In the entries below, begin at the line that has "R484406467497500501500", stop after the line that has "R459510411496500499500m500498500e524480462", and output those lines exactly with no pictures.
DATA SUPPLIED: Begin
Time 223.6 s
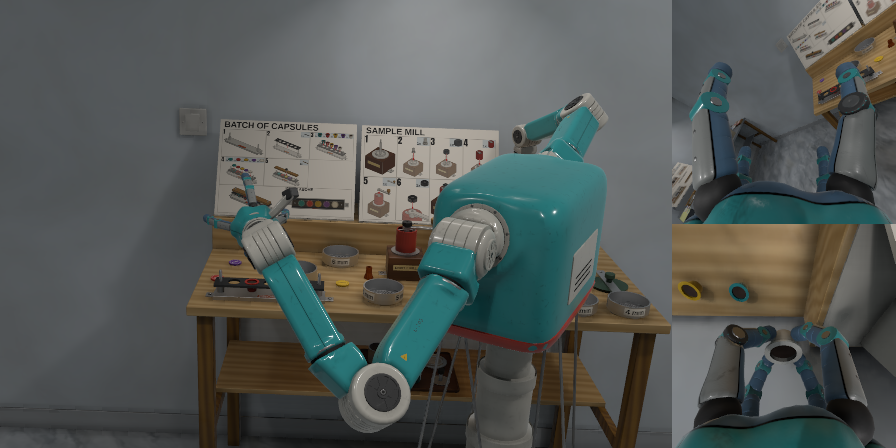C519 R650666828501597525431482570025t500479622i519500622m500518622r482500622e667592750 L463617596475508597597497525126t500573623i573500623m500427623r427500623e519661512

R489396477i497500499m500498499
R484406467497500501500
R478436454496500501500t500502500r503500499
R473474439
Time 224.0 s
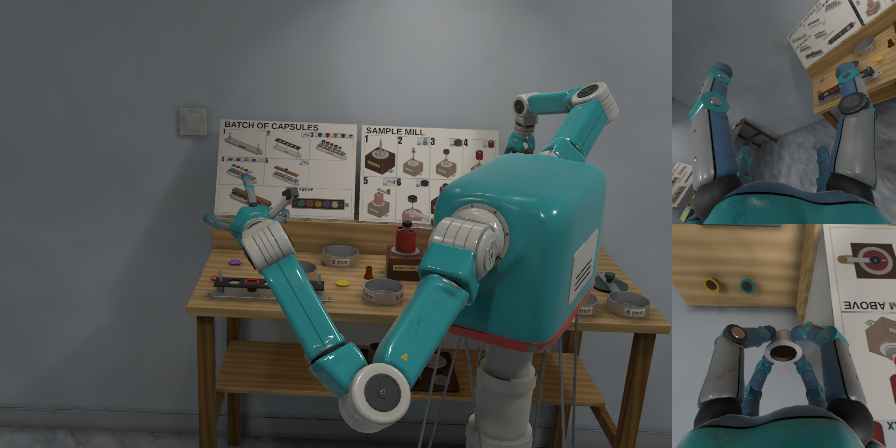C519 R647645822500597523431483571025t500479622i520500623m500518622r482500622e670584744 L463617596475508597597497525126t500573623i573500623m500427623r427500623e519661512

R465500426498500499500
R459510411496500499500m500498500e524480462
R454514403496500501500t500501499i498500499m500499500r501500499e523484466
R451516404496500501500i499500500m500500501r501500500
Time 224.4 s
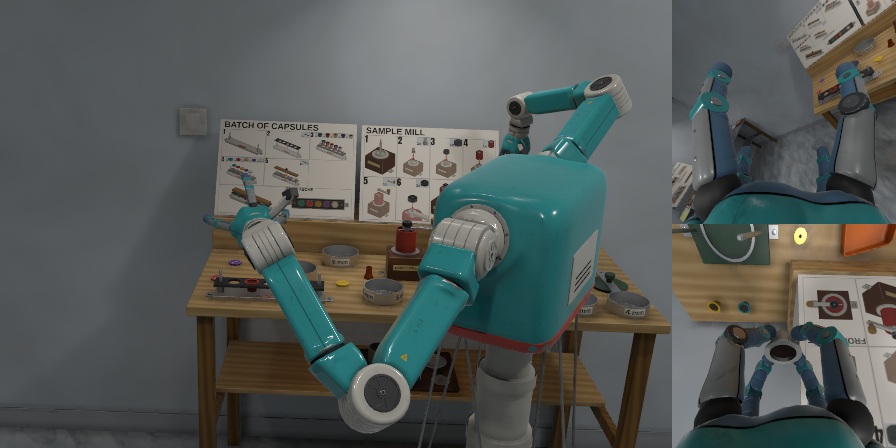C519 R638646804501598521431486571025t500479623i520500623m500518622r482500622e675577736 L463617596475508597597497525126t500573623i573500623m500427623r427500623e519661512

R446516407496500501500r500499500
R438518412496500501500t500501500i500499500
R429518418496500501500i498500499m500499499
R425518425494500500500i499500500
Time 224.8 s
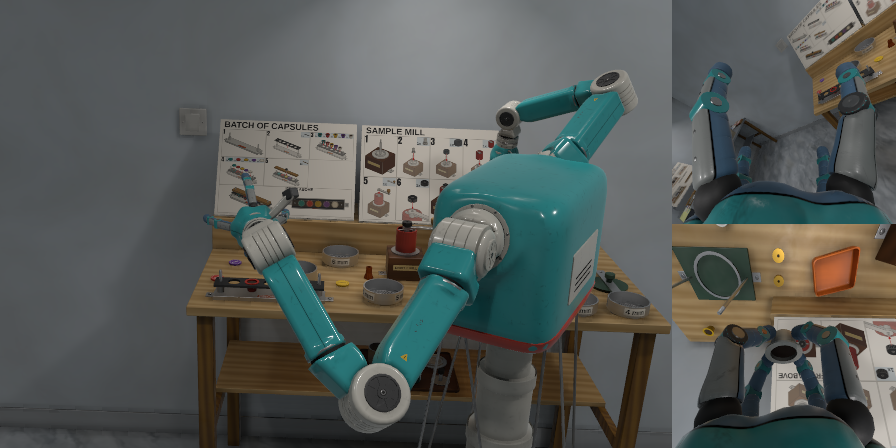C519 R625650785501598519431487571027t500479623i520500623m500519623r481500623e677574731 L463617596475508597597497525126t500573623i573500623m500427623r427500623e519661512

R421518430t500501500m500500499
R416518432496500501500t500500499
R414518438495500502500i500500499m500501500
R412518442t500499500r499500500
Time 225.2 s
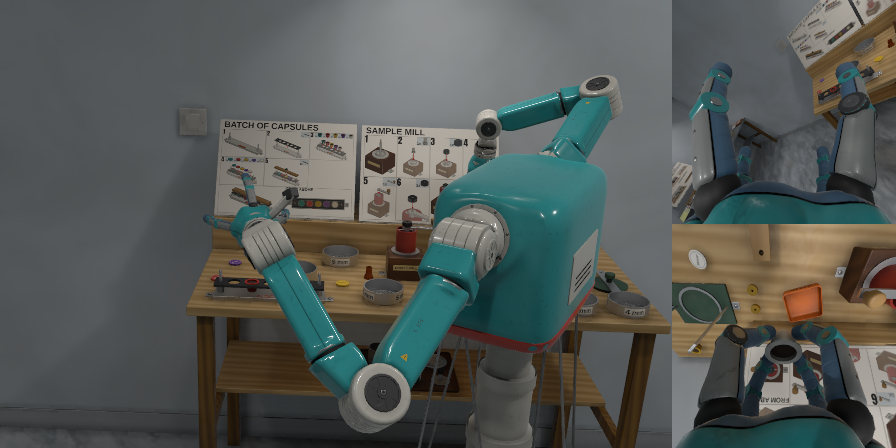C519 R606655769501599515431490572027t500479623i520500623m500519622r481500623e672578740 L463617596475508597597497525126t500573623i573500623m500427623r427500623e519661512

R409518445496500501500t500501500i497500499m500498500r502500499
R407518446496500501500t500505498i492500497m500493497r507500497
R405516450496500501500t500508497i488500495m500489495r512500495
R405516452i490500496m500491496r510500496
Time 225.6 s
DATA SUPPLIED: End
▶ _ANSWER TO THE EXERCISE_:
R484406467497500501500
R478436454496500501500t500502500r503500499
R473474439
Time 224.0 s
C519 R647645822500597523431483571025t500479622i520500623m500518622r482500622e670584744 L463617596475508597597497525126t500573623i573500623m500427623r427500623e519661512

R465500426498500499500
R459510411496500499500m500498500e524480462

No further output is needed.